The G90’s external design is commanding, with an innovative one-piece clamshell hood to eliminate panel gap and scotch wind noise. It has two headlight slivers of 200 micro-optic lenses a side, and a tucked semi-ducktail rump that’s almost vaguely Saab-ish.

The G90 is well placed to take the fight to its Teutonic and Nipponese rivals. It is packed with technology. It wows with its bank of screens, a 12.3-inch digital binnacle aligning seamlessly with a second 12.3-inch infotainment display. (Although, honestly, by rights, they should go all the way across to the opposite A-pillar, giving front-seat passengers an expanse of their own to jab at.) But in a fight against the establishment, in this arena, each battle is usually held on their terms. Disruption is hard.

Hyundai GENESIS G90

“The G90 will set a new global standard for Genesis as a truly global luxury brand,” said Graeme Russell, Genesis’s Chief Brand Officer, at the pre-drive presentation. 

“That is as it is,” said an Arabic luxury reviewer, “but how can you make ground on Mercedes and BMW and Lexus? As a challenger brand, surely brand perception is your greatest obstacle?”

The question, of course, was clever – and unfair. The answer, which Russell surely can’t say, is that these things take time.
It took Hyundai close to a decade of approaching Japanese build quality for their reputation to leap. 

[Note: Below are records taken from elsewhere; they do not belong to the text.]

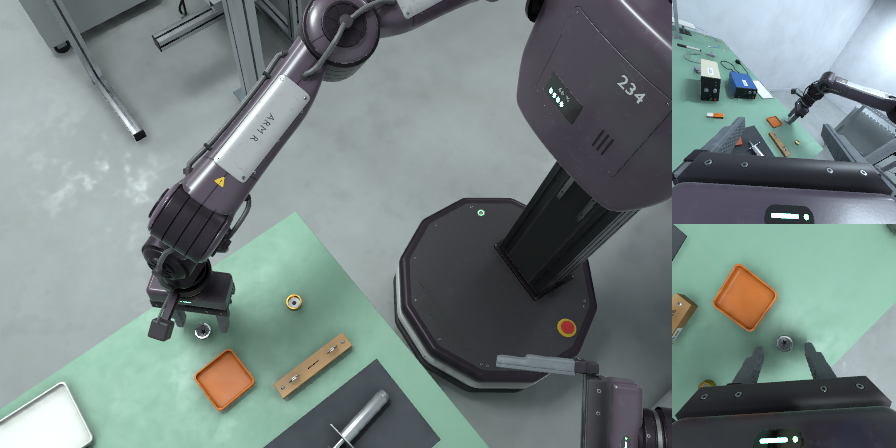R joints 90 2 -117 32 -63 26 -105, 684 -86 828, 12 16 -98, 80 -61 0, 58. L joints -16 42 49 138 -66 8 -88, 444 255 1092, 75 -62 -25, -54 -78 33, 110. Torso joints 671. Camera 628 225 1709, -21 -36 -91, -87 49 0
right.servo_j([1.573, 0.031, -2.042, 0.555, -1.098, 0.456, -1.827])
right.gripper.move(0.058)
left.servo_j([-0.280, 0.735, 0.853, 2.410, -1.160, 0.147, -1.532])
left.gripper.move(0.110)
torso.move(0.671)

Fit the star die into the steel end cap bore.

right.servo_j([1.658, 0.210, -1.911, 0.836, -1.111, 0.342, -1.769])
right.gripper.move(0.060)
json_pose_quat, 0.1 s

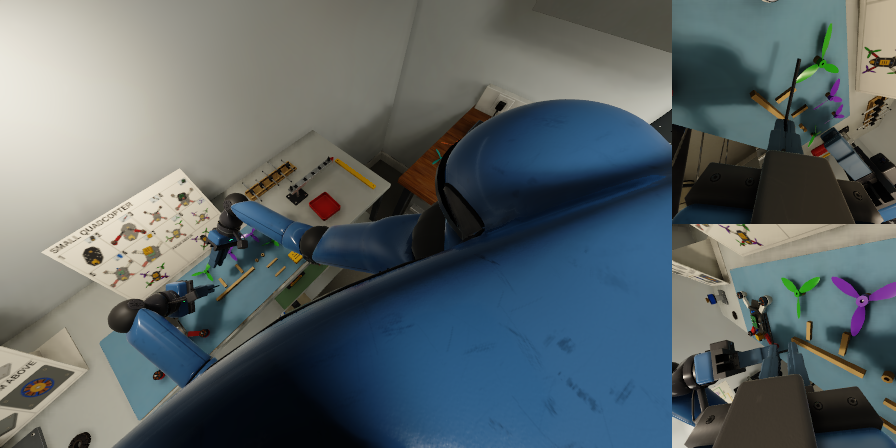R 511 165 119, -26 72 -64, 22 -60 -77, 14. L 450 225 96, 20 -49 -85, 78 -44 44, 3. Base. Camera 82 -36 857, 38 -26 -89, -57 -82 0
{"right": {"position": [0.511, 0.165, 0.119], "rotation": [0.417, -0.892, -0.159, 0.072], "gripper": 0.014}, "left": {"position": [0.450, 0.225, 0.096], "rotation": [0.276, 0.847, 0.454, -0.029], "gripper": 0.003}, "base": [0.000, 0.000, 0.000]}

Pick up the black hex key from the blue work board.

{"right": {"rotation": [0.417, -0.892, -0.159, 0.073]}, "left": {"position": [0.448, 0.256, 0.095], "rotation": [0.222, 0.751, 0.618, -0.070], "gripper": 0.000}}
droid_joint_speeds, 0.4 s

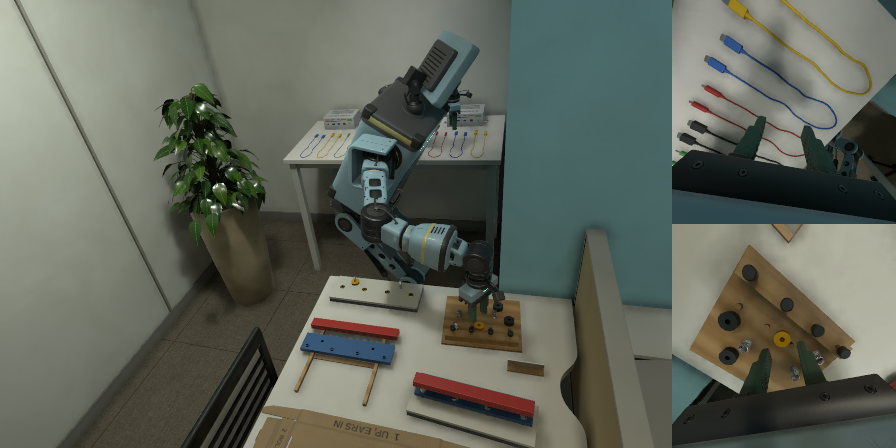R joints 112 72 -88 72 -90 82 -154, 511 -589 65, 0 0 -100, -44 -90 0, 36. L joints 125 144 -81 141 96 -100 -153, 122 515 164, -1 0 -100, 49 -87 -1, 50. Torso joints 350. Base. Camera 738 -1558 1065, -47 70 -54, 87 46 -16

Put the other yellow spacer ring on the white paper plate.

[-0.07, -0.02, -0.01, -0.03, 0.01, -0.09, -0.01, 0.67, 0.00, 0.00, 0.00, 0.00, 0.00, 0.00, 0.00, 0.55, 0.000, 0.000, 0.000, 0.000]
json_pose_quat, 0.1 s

Russell waffled: “I believe we can meet the quality of the product with the brand”.What he meant was: “Haha! We are going to undercut them on price”.

And so they are. Swallow your Downunder bitterness and Luxury Tax shock, and consider that, in America, the G90 begins at around $US88K. The 7 Series is at least US$5K more. A base S Class another US$22K+. Good luck to them. 

Ensconced in the front passenger seat, my lower back is being lovingly kneaded by a gloriously firm lumbar massage feature, and the 26-speaker B&O system has replicated the 3D acoustics of the Boston Symphony Hall. Gentle ocean sounds soothe me. The onboard fragrance diffuser has perfumed the cabin with one of three choices of unique and relaxing scents, while a purifier filtering exterior air prevents any waft of the outside world from taking a bone saw to my buzz.

My senses are alive, yet the real world could hardly be further away. 

The G90 is magnificent. Until you have to get out.